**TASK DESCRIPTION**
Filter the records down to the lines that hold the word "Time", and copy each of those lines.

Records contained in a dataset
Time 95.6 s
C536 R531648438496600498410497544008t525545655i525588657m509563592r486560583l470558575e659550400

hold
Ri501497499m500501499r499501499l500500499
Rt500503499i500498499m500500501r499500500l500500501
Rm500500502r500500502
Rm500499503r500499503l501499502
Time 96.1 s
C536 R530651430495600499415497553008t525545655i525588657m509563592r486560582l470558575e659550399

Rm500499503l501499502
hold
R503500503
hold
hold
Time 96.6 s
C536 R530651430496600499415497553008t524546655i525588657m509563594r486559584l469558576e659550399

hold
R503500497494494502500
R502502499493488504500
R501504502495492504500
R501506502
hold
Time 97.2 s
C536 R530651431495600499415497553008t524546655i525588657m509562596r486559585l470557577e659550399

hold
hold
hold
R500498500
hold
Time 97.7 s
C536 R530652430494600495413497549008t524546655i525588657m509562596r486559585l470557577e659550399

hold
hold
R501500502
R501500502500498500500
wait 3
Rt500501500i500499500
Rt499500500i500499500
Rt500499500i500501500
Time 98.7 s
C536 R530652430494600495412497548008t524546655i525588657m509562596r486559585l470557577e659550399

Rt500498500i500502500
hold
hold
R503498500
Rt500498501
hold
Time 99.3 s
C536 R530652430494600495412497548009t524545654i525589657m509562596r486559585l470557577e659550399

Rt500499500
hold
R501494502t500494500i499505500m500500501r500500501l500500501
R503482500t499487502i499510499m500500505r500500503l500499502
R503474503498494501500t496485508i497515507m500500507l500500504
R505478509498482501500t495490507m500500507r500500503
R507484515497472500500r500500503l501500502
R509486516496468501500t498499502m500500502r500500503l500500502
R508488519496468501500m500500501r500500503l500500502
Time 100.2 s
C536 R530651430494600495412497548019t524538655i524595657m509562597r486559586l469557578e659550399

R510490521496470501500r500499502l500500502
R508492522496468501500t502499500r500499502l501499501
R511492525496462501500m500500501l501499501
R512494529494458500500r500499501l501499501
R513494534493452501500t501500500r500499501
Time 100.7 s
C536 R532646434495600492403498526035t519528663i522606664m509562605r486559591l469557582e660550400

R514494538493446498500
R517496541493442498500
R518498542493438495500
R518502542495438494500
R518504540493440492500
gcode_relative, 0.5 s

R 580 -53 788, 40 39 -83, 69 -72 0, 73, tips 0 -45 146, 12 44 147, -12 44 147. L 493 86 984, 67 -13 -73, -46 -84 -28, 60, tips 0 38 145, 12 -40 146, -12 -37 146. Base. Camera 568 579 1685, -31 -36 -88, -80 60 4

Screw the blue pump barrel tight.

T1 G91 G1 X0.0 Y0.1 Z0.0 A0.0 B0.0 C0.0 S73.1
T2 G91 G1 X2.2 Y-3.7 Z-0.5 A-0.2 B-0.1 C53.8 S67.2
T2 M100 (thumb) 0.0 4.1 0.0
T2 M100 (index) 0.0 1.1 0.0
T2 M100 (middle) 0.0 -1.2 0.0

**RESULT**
Time 95.6 s
Time 96.1 s
Time 96.6 s
Time 97.2 s
Time 97.7 s
Time 98.7 s
Time 99.3 s
Time 100.2 s
Time 100.7 s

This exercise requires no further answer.